Наконец ей удалось отыскать коробку с углем, и рядом с ней – небольшую лопату и кочергу, которая раскалилась уже до такой степени, что от одного только прикосновения кожа на ладони вздулась и пошла пузырями.
Инга ничего не почувствовала. Обратный путь до спасительного люка она проделала уже почти наугад. Несколько раз по дороге упала, спотыкаясь о неразличимые в густом сером смраде предметы. Ползком взбираясь по лестнице, она уже почти не верила в то, что ей удастся пробить деревянный люк. Время, внезапно ставшее физически ощутимым, рассыпало вокруг мелкие искры стремительно убегающих секунд.
Сколько этих секунд у нее еще осталось в запасе?
Обожженные пальцы не слушались, когда она из последних сил пыталась вставить в узкую, едва различимую щель между досками деревянного люка гладкий закругленный конец лопаты. Но даже после того, как ей это удалось, путь к спасению по-прежнему еще оставался закрытым. Пытаясь расшатать крайнюю доску или по крайней мере расширить отверстие, она добилась лишь того, что черенок лопаты выскользнул из железного наконечника, а сила инерции отбросила ее виз, и она скатилась по железным ступеням, больно ударившись головой о стену. Застонала, чувствуя, что уже теряет сознание, и медленно поползла снова наверх.
Добравшись до люка, выдернула черенок лопаты, ухватившись двумя руками. Просвет между досками в этом месте стал незначительно шире. Ей все же удалось после нескольких попыток вбить в него кулаками короткий конец кочерги. Удалось повернуть его так, чтобы он расположился горизонтально относительно поверхности пола.
На то, чтобы дернуть вниз, сил уже не осталось.
Схватившись обеими, скользкими от выступившей крови, руками, за длинный конец кочерги, она стиснула зубы, поджала ноги в коленях и повисла на нем.
Хрустнув, доска надломилась.
Инга снова упала, снова скатилась вниз по лестнице.
Для того, чтобы добраться наконец до задвижки люка с той стороны, ей пришлось предпринять еще четыре бесполезных попытки. И только пятая оказалась удачной. В образовавшийся пролом она протиснула ладонь, нащупала задвижку и потянула. Задвижка поддалась на удивление легко.

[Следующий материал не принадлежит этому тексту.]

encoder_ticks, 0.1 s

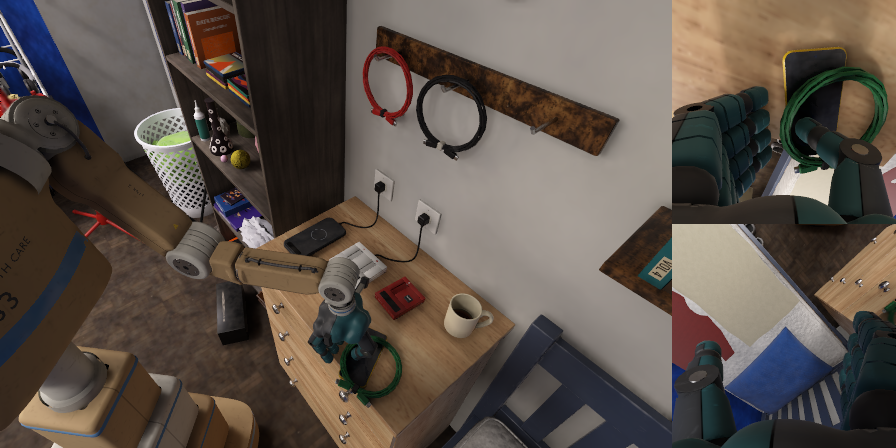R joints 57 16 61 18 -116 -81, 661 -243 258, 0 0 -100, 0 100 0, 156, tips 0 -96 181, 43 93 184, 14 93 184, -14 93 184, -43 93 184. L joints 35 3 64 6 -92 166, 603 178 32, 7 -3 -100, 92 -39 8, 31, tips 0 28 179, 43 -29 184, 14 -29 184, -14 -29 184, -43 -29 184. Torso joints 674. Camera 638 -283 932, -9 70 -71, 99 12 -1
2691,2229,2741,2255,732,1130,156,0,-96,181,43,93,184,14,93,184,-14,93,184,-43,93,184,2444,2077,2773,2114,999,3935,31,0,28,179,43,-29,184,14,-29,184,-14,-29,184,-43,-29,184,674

Открыв наконец люк, она успела только подняться наверх. Вслед за ней торопливо поднимались в неохваченную еще пламенем верхнюю комнату клубы густого сизого дыма.
Упав на пол, она потеряла сознание.
Через несколько минут, очнувшись от приступа удушья, не увидела перед глазами ничего, кроме дыма. Дым заполонил теперь и верхнюю комнату. Инга попыталась подняться, чтобы добраться до балконной двери, очертания которой были едва различимы сквозь густую завесу.
Пошатываясь, добрела до цели. Снова на ощупь отыскала железный шпингалет, повернула и дернула дверь на себя.
Порыв воздуха, ледяного и свежего, едва не заставил ее снова свалиться с ног. Через открытую балконную дверь дым медленно пополз вслед за ней, как послушный лохматый зверь, не отступая ни на шаг.
Отдышавшись, она перегнулась через перила.
Расстояние до земли было почти пугающим. Но обратного пути не было. Мысль о том, что она может умереть от падения с высоты трех метров после того, как почти чудом избежала смерти в дыму пожара, показалась нелепой.
Внизу белел снег, слабо сверкающий в темноте ночи, озаренной всполохами пробравшегося уже наружу пламени. Инга перекинула через перила одну ногу, потом другую. Времени на раздумья уже не оставалось – она разжала пальцы и через одну короткую секунду упала вниз. Не совсем удачно приземлившись, уткнулась лицом прямо в колючий, пышущий ледяным жаром, снег. Вдохнула запах снега – ни с чем не сравнимый, кристально чистый, освобожденный от всего земного прозрачный запах…
И в этот момент вдруг вспомнила, как летела со снежной горы.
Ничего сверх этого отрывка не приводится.